In a particular op-amp circuit, it was observed that multiplying all of the resistor values in that circuit by a constant altered the frequency response to that circuit. Although the circuit was presented as a unity gain differential amplifier, the non-inverting input was held at ground potential. So, here, I have simplified the circuit to a unity gain inverting amplifier:

schematic

simulate this circuit – Schematic created using CircuitLab

Using the CircuitLab model, I was not able to reproduce a change in frequency response by changing the resistors from 100k\$\Omega\$ to 100M\$\Omega\$. However, changing the resistor values to 100\$\Omega\$ did make a change to the frequency response. I believe the spice model used by the poster in the aforementioned question is more sophisticated than the CircuitLab model. However, the element that I want to model, namely input capacitance, shows some characteristics that should be present regardless.

The model which I wish to consider is this:

schematic

simulate this circuit

The frequency response of this circuit looks like this:

enter image description here enter image description here

I have simulated this circuit with multiple different resistor values, multiple different capacitor values, and multiple different op-amps. In all cases that I tested, there is a characteristic peak in amplitude, followed by a rolloff of about 40 dB/decade. At the peak frequency, there is a characteristic phase change of 180-degrees. (or in the case of very low resistor values, a phase change of a multiple of 180-degrees).

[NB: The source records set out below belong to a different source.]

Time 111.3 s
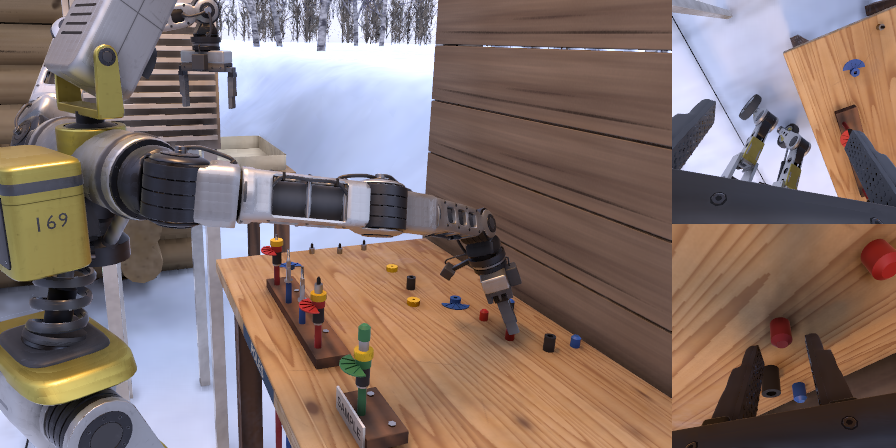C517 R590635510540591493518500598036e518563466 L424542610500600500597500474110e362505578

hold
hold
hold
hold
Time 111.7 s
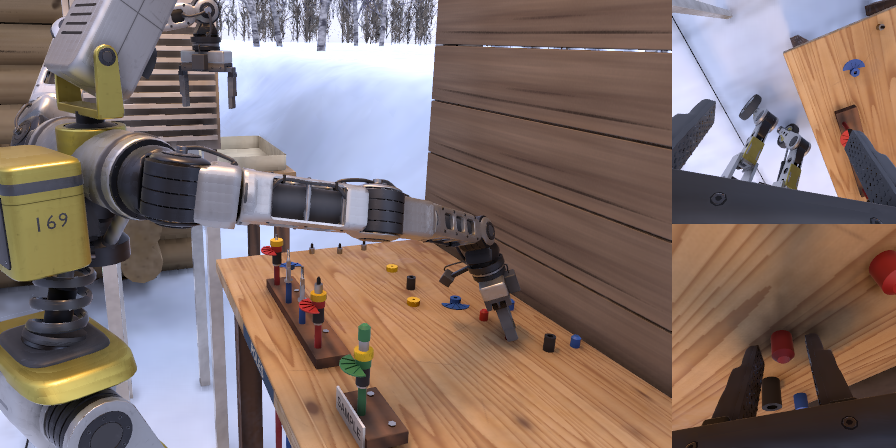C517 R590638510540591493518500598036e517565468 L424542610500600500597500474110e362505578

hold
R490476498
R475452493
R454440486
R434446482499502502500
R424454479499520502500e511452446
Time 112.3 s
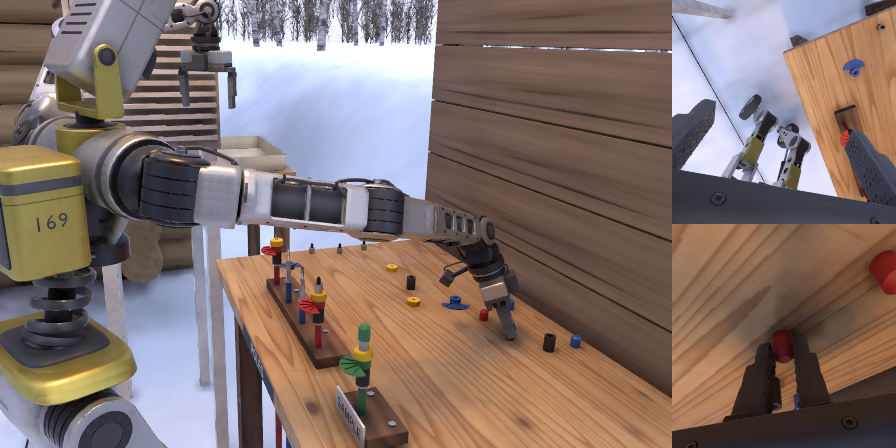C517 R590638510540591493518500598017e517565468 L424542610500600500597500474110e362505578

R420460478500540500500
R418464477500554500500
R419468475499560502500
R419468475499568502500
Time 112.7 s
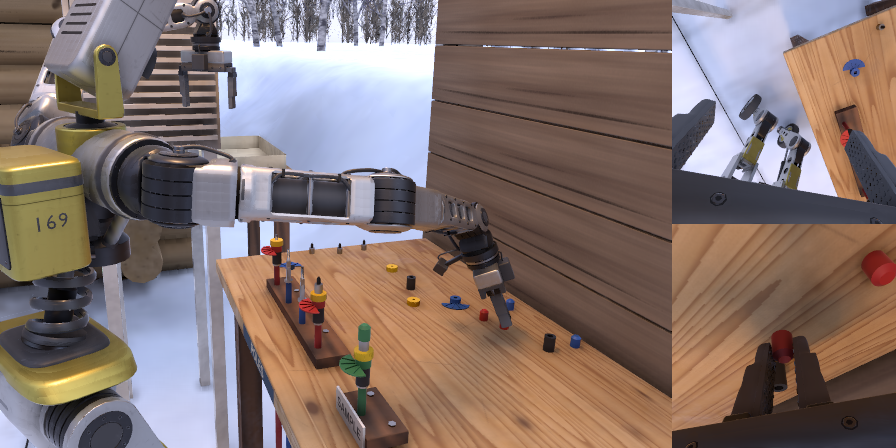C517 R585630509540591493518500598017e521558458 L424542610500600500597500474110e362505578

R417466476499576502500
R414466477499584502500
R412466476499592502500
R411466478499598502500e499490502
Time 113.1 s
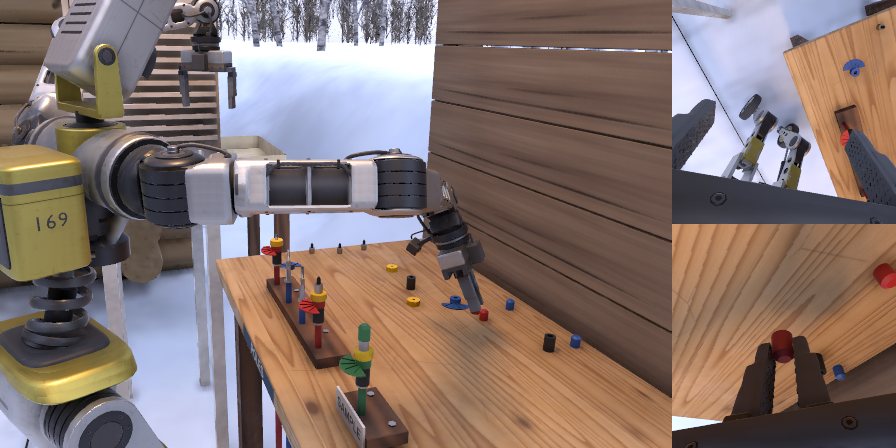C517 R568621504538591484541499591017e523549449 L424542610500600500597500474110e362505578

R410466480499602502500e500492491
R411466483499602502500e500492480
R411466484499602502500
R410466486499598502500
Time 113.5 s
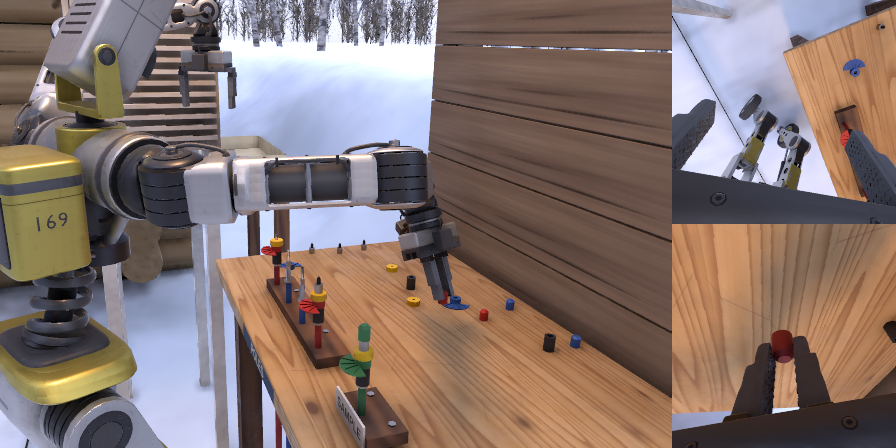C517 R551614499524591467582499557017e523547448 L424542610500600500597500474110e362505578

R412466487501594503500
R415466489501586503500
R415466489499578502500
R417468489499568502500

[Note that the peak frequency is not the break-frequency of a standard RC low-pass filter. Changing the resistor or capacitor values by a factor of 10, changes the peak frequency by a factor somewhere around 3, but the factor changes a bit, and is not exactly the square root of 10. I would offer that the characteristics are those of a complex conjugate pole pair.]

The characteristics that show up in my modeling, are in agreement with the described effects of input capacitance on the inverting (negative) input of an inverting amplifier in this TI application report on the effects of parasitic capacitance on op-amp circuits.

Now, please compare what has been seen above with the frequency response in the prior question.

enter image description here

This response was taken when the resistors were set a 100M\$\Omega\$.

My question, is whether it is reasonable to conclude from the absence of an amplitude peak, and the sudden 180-degree phase shift, (characteristic of capacitance at the inverting input of the op-amp,) that such parasitic capacitance at the op-amp input plays a negligible role in the frequency response observed in the circuit which lacks the explicit capacitor? Perhaps I am missing something.

Edit: Perhaps I could put my question in another way. Some factor or factors cause the bandwidth of the op-amp circuits to be limited. One possible limiting factor is the input capacitance together with the circuit resistors. However, when bandwidth is limited by input capacitance combined with circuit resistors in models, the models show tell-tale signs, especially an amplitude peak and a sudden 180-degree phase reversal. If the frequency response of a circuit does not appear to have these features, is it reasonable to conclude that some other factor or factors are limiting the bandwidth? Is it reasonable to conclude that, although the input capacitance may play some role in the frequency response, it does not play the dominant role? Or would that reasoning be faulty?


Information for @AndyAka

Here is the frequency response with the resistors both set to 100\$\Omega\$, and no capacitor at the input.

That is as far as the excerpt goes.